I honestly don't believe that's the case. If you're looking for such 
lessons, there are plenty of much better examples of minimalistic 
languages. Go is simply an unfinished language; it doesn't have the kind 
of features that make a minimalistic language be also comprehensive. 
There are problems for which Go does not have an answer yet and that's 
simply because an answer hasn't been thought of yet. From what I see so 
far, it's unlikely revolutionary solutions are right down the corner. Go 
is a rehash of old ideas - but fortunately fixes the typo in O_CREAT.


Andrei

Mar 17 2010

Walter Bright <newshound1 digitalmars.com> writes:

bearophile wrote:
 Go language
 shows that it's better to not have a feature than having a bad one, even if
 it's a very important feature like exceptions, classes, etc, because new
 features can be added later, while it's harder to remove them.

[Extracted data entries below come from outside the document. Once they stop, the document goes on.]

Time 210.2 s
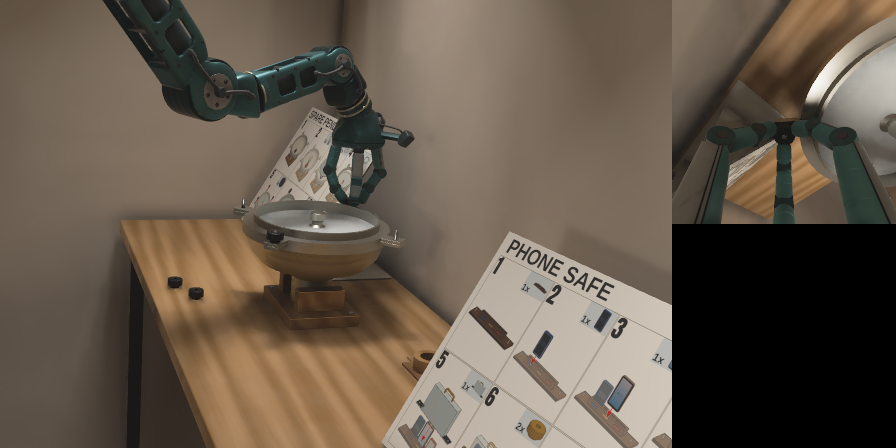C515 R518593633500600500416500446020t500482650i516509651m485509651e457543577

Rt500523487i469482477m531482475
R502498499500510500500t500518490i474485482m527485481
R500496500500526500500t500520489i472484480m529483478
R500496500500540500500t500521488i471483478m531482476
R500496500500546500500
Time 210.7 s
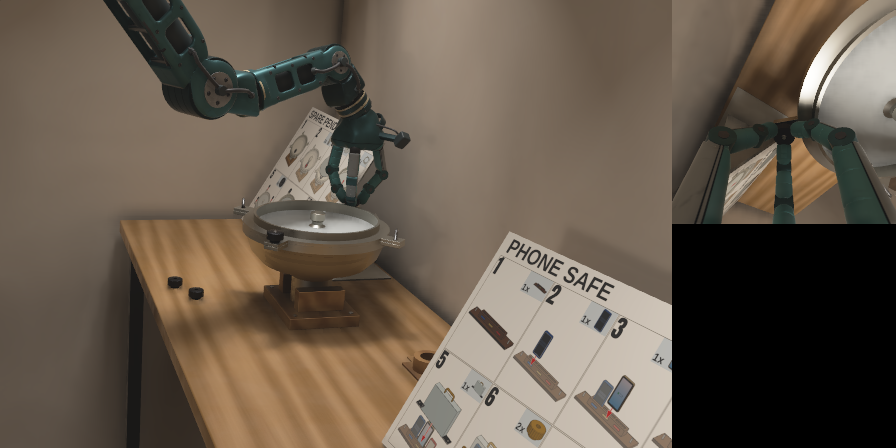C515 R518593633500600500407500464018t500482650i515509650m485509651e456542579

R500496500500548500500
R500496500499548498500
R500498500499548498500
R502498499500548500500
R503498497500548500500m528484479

I don't agree that go shows that at all, we will only know what it shows after 
it's been in use for a few years.

Mar 17 2010

bearophile <bearophileHUGS lycos.com> writes:

And by the way, you seem to have missed the purpose of my post: it was about
the problem of computational complexity of nested generators.

Bye,
bearophile

Mar 17 2010

"Adam D. Ruppe" <destructionator gmail.com> writes:

On Wed, Mar 17, 2010 at 05:26:14PM -0400, bearophile wrote:
 It's really easy to use and remember, not bug prone. This possible syntax is
about 75 times better than the current opApply:
 
 yield(int) foo() {
   yield 5;
 }


That's a *really* subjective statement. I understand pretty close to
instantly what opApply does - sends your data to the function inside
the loop.

Even with your explanation, I still don't really get what yield does.

-- 
Adam D. Ruppe
http://arsdnet.net

Mar 17 2010

bearophile <bearophileHUGS lycos.com> writes:

Adam D. Ruppe:
 Even with your explanation, I still don't really get what yield does.

Try to read after the line:
"That's sugar for something like:"

You can see a generator that uses opApply that will be clear.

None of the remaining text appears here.